Olly lo osservò allontanarsi, osservò il cappuccio della felpa sobbalzare ad ogni suo passo, il modo in cui si appoggiò al bancone mentre Sam prendeva il resto dalla cassa, la battuta che rivolse all'uomo accanto a lui quando il giocatore sul monte di lancio fece un pessimo tiro, il suo atteggiamento leggero, il sorriso divertito, lo sguardo malinconico e velato di chi nasconde qualcosa per paura di essere ferito...   
Per un momento le sembrò di non sentire più niente se non la voce lenta e ammaliante di Cal: "non ho ricevuto niente dagli altri, quindi perchè dovrei dar loro qualcosa di me?". Avrebbe voluto fargli altre domande, chiedergli del suo lavoro, della scuola; avrebbe voluto rimanere ad osservarlo fino ad imprimersi nella mente ogni singolo dettaglio del suo viso; avrebbe voluto parlare, sentire di nuovo la sua voce, ma, quando lo vide tornare indietro, si avvicinò all'uscita e, una volta che le fu vicino,  riuscì soltanto a sorridergli prima di aprire la porta ed essere travolta dall'aria gelida.

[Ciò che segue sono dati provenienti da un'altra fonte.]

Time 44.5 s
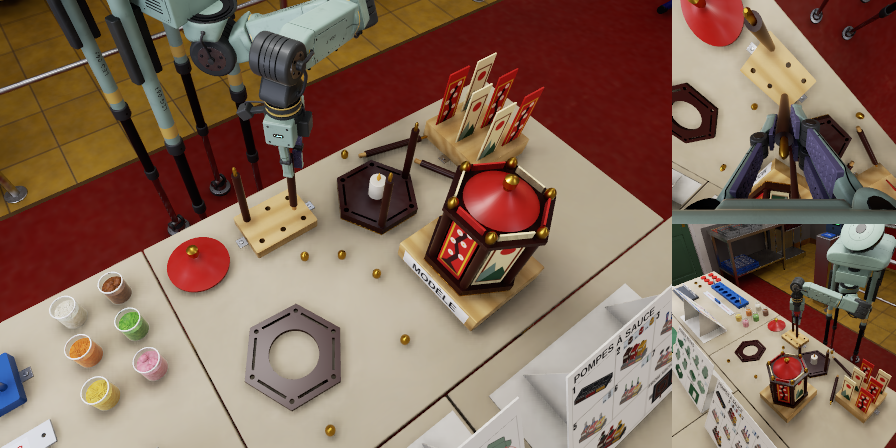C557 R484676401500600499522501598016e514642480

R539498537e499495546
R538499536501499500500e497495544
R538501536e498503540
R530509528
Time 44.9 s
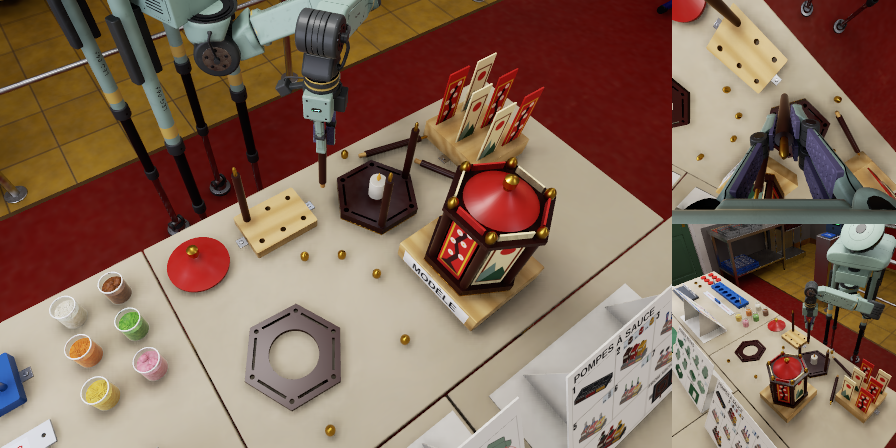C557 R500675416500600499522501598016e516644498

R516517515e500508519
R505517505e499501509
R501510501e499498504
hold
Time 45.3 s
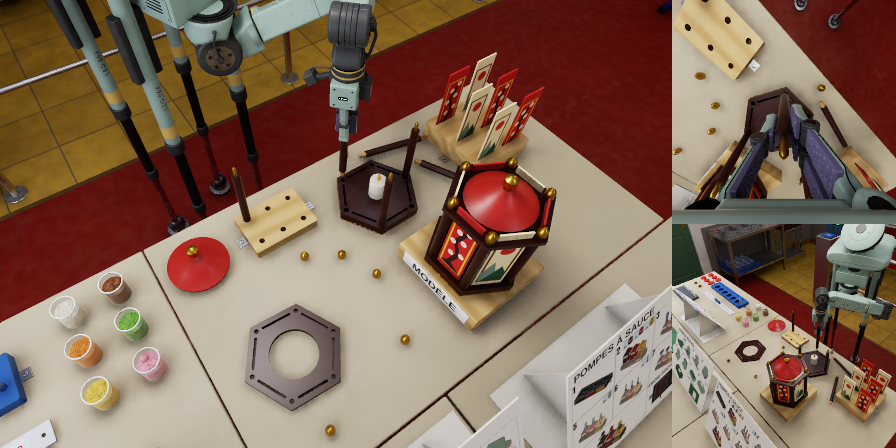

I due rimasero per qualche secondo fermi sotto la tettoia del locale, poi, dopo essersi lanciati uno sguardo divertito, rivolsero la testa in direzione della pioggia scrosciante che cadeva davanti a loro e, entrambi, cominciarono a correre verso il lato opposto della strada, dove trovarono riparo sotto al tetto di una pensilina dell'autobus.

Si sedettero sulla panchina rovinata; Olly si portò le gambe al petto per ripararsi dal vento freddo che quella tempesta aveva trascinato con sé, i capelli scuri le ricaddero sul volto e fu costretta ad allontanarli scrollando il capo.
Cal, invece, respirò a pieni polmoni il profumo di erba e terra bagnata, allungando le gambe in modo che, sporgendo di poco al di fuori del riparo, la pioggia potesse bagnarle.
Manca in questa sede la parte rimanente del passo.